Debt Covenants - “Debt Overhang” - Lesson from Moral Hazard:
- Message 1: Levered equity is biased against real investments if some of the NPV is captured by holders of outstanding debt.
- Message 2: If it is impossible to write binding covenant committing firm to (only) undertake positive NPV projects, then equity finance looks more attractive.
- Message 3: Although covenants are typically viewed as good for lenders, covenants can make shareholders better off if they move equity back to using NPV rule.
More evidence that debt overhang concern influences firms: Growth firms carry lower debt
Separating equilibrium:
An equilibrium where the actions taken by the informed parties fully reveal their private information.
Pooling equilibrium:
An equilibrium where the informed parties take the same action, so investors cannot infer anything about the firm based on actions.
Debt finance and asymmetric info - vs equity financing
- When there is asymmetric info between insiders and investors, finance with securities that are least sensitive to the private info—generally debt.
- In this simple example the I.O.U. written by either type of
firm was worth 100—insensitive to private info. - Investors are less vulnerable to “lemons problem” with debt than with equity since equity value is (generally) more sensitive to private info.
Signaling thru Debt
- CEO has superior info regarding probability distribution of future cash flows, e.g. thickness of left tail of distribution.
- CEO bears private costs of distress/bankruptcy.
- CEO can signal belief in high/stable cash flows by taking on high leverage.
- CEO of low quality firm has higher expected distress costs per dollar of debt—will not mimic high type.
- Evidence: Large positive abnormal returns in reaction to debt-for-equity substitutions.
Signaling thru cash distributions
- It is costly to go external for funds: flotation costs; hassle; covenants; investors demand premia for agency costs or asymmetric information concerns.
- Willingness to distribute funds is similar to willingness to take on debt. Signals confidence.
- Low quality firms find in costly to mimic the payouts/dividends of high quality firms.
- Market reaction to announcement of increase in payouts is generally positive.
Yield estimation
1) Conjecture bond rating and find yield
2) Calculate implied EBIT/INT ratio
3) Get implied bond rating
4) If consistent with conjecture in step 1, stop
5) Otherwise, try another bond rating
Characteristics indicative of high benefits to recap transaction?
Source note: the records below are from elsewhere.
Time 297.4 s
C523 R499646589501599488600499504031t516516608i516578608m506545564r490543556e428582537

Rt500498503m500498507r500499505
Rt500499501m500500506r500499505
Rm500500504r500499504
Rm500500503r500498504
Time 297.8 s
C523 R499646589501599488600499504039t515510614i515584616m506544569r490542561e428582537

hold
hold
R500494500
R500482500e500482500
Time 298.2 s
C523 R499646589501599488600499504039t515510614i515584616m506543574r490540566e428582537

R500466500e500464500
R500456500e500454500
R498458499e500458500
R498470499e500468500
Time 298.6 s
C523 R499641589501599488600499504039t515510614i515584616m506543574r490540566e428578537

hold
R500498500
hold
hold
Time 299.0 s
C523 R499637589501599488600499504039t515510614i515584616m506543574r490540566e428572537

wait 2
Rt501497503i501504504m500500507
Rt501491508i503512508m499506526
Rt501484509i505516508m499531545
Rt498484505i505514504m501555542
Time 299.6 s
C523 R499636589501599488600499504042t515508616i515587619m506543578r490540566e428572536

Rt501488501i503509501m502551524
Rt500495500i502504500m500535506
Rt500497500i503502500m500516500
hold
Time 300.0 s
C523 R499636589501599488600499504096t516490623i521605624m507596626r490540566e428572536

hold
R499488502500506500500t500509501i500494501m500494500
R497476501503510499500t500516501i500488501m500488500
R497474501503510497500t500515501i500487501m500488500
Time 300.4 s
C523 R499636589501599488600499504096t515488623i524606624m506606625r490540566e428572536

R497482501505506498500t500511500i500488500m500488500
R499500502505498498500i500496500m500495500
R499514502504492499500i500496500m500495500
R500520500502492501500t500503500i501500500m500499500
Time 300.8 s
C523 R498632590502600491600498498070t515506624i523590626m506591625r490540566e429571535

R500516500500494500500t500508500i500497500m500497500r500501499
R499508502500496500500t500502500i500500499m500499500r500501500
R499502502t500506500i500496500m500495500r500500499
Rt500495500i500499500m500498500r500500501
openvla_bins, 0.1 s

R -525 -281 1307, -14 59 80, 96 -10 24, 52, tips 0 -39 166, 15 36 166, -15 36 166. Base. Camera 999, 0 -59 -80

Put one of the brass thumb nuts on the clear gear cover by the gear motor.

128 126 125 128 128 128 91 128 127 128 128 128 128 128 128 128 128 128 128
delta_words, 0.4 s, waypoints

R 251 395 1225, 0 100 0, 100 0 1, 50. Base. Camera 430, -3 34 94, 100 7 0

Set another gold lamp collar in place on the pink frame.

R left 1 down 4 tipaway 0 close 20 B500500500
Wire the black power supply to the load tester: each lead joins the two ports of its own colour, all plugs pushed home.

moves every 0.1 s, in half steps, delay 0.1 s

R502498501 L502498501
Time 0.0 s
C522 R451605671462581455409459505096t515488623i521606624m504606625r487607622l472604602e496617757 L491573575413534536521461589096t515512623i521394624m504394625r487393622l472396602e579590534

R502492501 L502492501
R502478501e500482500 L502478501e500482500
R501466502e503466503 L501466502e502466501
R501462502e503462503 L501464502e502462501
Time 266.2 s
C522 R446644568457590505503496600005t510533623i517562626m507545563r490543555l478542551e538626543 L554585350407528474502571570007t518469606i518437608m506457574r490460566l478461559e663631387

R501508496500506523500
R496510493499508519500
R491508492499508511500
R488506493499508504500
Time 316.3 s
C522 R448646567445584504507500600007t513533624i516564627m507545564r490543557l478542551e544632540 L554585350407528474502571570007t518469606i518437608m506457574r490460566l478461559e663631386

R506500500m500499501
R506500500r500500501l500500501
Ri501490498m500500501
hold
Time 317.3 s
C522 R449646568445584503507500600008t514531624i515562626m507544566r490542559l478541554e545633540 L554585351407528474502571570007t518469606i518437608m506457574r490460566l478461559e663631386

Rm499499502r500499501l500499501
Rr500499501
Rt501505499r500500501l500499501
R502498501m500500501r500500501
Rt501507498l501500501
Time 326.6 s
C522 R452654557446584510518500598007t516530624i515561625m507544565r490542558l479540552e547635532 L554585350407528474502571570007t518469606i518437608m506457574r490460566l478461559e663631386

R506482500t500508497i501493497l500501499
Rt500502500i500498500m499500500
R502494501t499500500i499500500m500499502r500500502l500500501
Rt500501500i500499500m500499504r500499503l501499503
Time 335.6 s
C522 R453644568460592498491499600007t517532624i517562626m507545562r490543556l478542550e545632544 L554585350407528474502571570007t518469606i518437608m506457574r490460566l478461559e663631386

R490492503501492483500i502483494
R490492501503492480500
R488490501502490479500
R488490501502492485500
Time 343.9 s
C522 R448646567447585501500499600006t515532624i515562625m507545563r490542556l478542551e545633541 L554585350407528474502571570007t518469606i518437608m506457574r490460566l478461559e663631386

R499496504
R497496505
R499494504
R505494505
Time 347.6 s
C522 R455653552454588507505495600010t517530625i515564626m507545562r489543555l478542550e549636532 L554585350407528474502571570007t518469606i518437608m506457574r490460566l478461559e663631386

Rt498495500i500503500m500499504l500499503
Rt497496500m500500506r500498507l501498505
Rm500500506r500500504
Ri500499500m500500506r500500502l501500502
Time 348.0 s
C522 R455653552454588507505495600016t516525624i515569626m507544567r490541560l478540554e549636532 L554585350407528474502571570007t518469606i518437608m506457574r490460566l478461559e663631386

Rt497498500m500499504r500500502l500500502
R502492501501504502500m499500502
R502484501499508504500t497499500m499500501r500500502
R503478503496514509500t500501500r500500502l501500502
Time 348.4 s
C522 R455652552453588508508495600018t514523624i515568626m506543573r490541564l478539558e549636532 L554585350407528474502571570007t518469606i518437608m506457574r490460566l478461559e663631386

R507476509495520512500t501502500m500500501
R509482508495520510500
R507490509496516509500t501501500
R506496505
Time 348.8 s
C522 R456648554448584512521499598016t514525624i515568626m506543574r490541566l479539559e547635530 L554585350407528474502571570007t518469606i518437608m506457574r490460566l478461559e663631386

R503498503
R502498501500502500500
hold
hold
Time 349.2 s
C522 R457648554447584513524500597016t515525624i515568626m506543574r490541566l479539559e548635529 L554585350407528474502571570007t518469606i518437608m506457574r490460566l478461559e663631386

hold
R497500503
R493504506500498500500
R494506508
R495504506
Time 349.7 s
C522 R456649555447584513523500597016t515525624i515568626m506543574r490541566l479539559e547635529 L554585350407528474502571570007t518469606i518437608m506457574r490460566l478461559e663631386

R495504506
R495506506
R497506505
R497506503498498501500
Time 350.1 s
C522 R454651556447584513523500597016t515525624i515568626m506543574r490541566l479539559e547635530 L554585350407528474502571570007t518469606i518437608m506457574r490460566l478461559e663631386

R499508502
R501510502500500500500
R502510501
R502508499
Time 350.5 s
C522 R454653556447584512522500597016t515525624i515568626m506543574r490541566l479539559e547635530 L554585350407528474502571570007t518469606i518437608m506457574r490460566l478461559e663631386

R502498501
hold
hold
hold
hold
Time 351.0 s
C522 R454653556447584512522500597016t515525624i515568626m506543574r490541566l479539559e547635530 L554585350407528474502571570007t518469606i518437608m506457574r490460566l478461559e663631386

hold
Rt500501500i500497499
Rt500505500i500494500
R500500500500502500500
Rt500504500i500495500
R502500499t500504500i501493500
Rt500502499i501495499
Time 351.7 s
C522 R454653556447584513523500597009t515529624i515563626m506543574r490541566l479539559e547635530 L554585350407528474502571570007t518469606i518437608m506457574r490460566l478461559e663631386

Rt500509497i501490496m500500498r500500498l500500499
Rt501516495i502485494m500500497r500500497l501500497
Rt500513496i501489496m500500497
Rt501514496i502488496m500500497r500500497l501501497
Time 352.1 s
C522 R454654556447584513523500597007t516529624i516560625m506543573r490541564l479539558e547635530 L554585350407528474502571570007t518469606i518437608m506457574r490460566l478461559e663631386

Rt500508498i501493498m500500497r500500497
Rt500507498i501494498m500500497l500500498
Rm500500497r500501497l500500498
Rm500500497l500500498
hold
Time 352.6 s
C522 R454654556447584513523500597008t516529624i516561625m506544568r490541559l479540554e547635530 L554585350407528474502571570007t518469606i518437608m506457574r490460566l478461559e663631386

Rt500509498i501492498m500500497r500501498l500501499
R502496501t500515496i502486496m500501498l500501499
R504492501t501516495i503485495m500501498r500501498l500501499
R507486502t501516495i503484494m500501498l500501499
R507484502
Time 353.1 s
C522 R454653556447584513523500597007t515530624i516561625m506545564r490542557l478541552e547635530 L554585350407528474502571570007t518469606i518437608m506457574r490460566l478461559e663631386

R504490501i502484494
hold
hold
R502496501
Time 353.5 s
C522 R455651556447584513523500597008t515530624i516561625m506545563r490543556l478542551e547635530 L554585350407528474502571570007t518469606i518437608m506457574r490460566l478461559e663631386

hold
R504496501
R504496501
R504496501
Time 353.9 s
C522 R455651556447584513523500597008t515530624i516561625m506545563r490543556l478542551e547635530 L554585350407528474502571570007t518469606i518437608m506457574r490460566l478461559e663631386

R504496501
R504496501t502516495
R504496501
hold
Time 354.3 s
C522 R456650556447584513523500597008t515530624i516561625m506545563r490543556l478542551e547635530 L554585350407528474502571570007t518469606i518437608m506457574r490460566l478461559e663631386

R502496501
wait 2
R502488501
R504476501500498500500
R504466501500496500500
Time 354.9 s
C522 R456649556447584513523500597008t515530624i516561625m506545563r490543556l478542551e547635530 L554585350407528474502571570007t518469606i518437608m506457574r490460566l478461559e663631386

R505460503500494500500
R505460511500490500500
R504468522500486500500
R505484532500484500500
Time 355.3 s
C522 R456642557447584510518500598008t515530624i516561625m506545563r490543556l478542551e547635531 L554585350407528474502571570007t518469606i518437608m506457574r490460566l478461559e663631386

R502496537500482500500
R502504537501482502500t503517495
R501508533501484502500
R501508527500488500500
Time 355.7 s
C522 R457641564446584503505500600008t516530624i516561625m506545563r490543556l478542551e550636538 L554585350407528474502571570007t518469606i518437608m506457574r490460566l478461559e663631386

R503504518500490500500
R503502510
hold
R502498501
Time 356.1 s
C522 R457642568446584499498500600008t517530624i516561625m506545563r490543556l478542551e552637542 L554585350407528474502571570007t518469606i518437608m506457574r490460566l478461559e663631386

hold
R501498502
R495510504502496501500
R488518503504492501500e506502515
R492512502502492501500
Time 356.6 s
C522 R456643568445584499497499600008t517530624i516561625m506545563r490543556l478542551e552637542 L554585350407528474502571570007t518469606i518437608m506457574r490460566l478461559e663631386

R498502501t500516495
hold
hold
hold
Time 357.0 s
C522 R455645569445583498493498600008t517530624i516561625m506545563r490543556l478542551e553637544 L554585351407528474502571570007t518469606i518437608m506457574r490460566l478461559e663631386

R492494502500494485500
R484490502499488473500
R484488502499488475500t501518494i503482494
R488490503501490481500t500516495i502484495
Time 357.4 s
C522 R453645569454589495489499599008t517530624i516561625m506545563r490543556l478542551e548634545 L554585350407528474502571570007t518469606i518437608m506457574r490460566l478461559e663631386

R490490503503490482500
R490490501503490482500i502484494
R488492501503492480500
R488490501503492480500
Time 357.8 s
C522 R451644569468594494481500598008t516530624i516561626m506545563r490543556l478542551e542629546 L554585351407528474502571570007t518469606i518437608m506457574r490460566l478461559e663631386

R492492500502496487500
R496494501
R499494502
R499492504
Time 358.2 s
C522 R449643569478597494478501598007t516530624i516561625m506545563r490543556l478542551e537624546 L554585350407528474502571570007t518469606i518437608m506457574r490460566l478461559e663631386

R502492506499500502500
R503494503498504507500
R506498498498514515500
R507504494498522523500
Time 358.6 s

- High taxable income before interest expense (high profit margin and lack of non-debt tax shields)
- Stable taxable income
- Operating in jurisdiction with high federal and local corporate income tax rates—with projected future tax rates remaining high
- Access to long-maturity debt markets
- Strong bargaining position relative to underwriters
What is “adverse selection”?
- If Good, SIV would turn down your offer.
- If Toxic, SIV would accept your offer.
- So, if you offer 6.5, SIV will accept only if the CDO is toxic. This is “adverse selection.”
- When there is asymmetric information between the buyer and seller of a financial asset the market can break down.
- Only the Toxic assets are traded.
- The market for higher quality assets freezes.
What makes a signal credible?
- The marginal cost of the signaling action must be higher for the Low type.
- High types should choose the lowest level of the costly signal sufficient to separate from the low ability types.
- Same story functions in financial markets.